Suzie Huminski, the university’s sustainability coordinator, also teaches two Honors courses to freshmen. One of her students nominated her for a SouthernStrong Award, writing that Huminski “is constantly reaching out [to her students], and offering her help during this hard time. When Southern closed she was my first professor to reach out, and reassure us that she would do everything possible to make this a smooth transition, which she has of course delivered on. She has made all due dates flexible based on our personal needs, and made our first few Webex meetings optional so we could check in if we needed anything. However, her most important contribution has been sewing and creating masks in her free time (despite being the sustainability coordinator and moving her teaching of honors courses online during this crazy time!) She has been making these masks to help out local CT hospitals and to students continuing to work in them.”

Suzie Huminski

Michelle Johnston

Michelle Johnston, director of donor relations in the Division of Institutional Advancement, has made and donated over 300 non-medical face masks. She also made a how-to video, demonstrating how she makes a mask, and shared it with the Southern community on social media, so that others could sew masks quickly and easily. Johnston’s nominator wrote that, Johnston “is inventive, energetic, and adaptive — finding alternatives when she runs out of elastic, using her mother’s old drapes as fabric, figuring out ways to make masks more easily, faster, and contacting friends to sew too…the list goes on.”

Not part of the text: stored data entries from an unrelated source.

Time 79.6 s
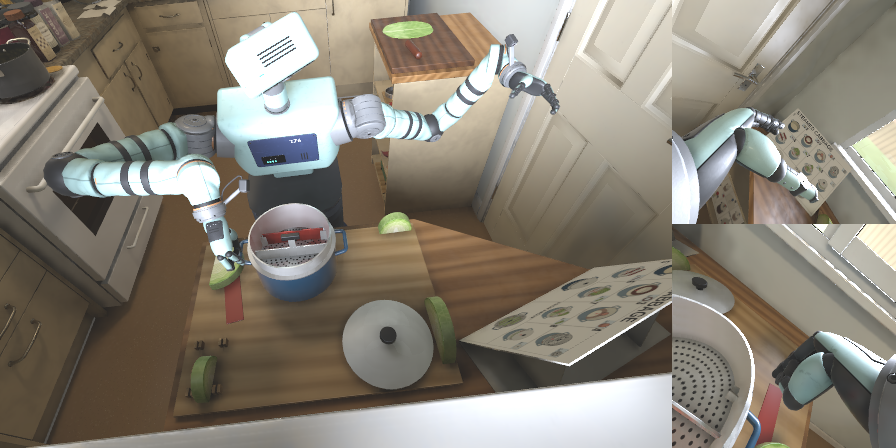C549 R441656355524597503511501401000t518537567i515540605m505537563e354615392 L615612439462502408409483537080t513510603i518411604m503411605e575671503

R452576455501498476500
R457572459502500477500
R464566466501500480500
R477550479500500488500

Her nominator, a colleague, added, “There’s more. I first met Michelle when she started the mobile food pantry at Southern. Yes, she is why that program is here. Michelle is incredibly generous, creative, and compassionate, and chock full of common sense. She is the kind of person who heads toward a problem in order to help, instead of getting caught flat-footed or avoiding involvement. You inspire me, Michelle!”

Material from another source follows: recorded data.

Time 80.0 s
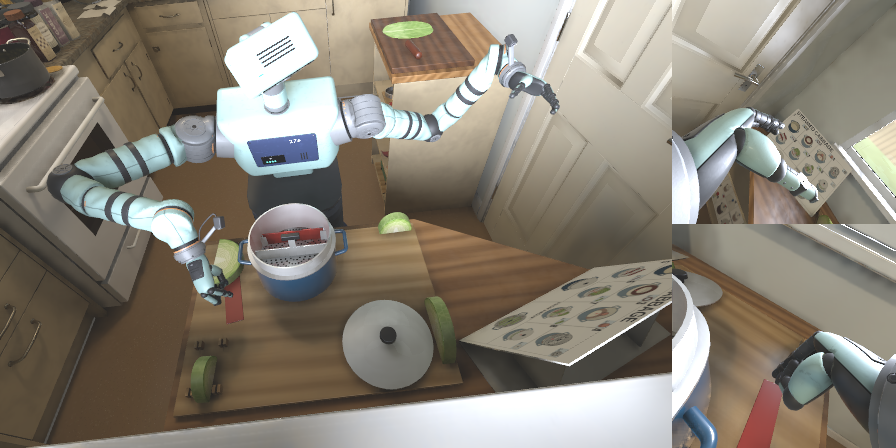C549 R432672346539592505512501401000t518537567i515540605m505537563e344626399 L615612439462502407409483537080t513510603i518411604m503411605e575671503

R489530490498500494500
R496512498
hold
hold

Michelle Johnston with just a few of the masks she has sewn

Joan Kreiger

In addition to her role as the respiratory care coordinator with the Department of Health and Movement Sciences, Joan Kreiger has been filling a need as a respiratory therapist at Greenwich Hospital, which is part of the Y-NH Health System. In this role she is serving in ICU dealing with some of the most critical COVID-19 patients. Her nominator, a colleague, wrote that Kreiger has reported “the patients in ICU are all in critical condition and require ventilation support as the patients’ lungs are ‘stiff’ and are unable to transfer oxygen and carbon dioxide normally. In her role, she is working with a team of physicians and nurses doing their best to maintain the lives of their patients.”

Joan Kreiger

Renee Villarreal

Renee Villarreal, a student, is homeschooling her toddler and serves in the Army National Guard, while managing to take five online classes. She also works two part-time jobs and is independent. Her nominator wrote that Villarreal “helps herself her daughter and our Southern community by serving the country.”

Renee Villarreal and her child

Bogdan Zamfir

Bogdan Zamfir, director of the Center for Educational and Assistive Technology, has led the academic initiative supporting faculty in their immediate transition to teaching virtually as a result of COVID-19. His nominator wrote that he was quick to convene a response team of online teaching and technology experts who continue to collaborate on online teaching and learning strategies and trainings offered under the brand-new Office of Online Learning. She added, “Bo’s thoughtful and informed approach resulted in the development of several technology-driven mini-trainings, an in-house faculty support system, and a redesigned Teaching Academy focused on technology and pedagogy that will support Southern’s plans for online course delivery as our campus moves from response to recovery. Undoubtedly, Bo has invested considerable hours, working well-beyond the parameters of his position, consulting, researching and coordinating efforts to deliver a quality program to address the training and support needs of faculty and students for online teaching and learning during and after this crisis. Bo’s leadership, diligence and commitment during this pandemic are inspiring and a testament that he is SouthernStrong and worthy of this recognition.”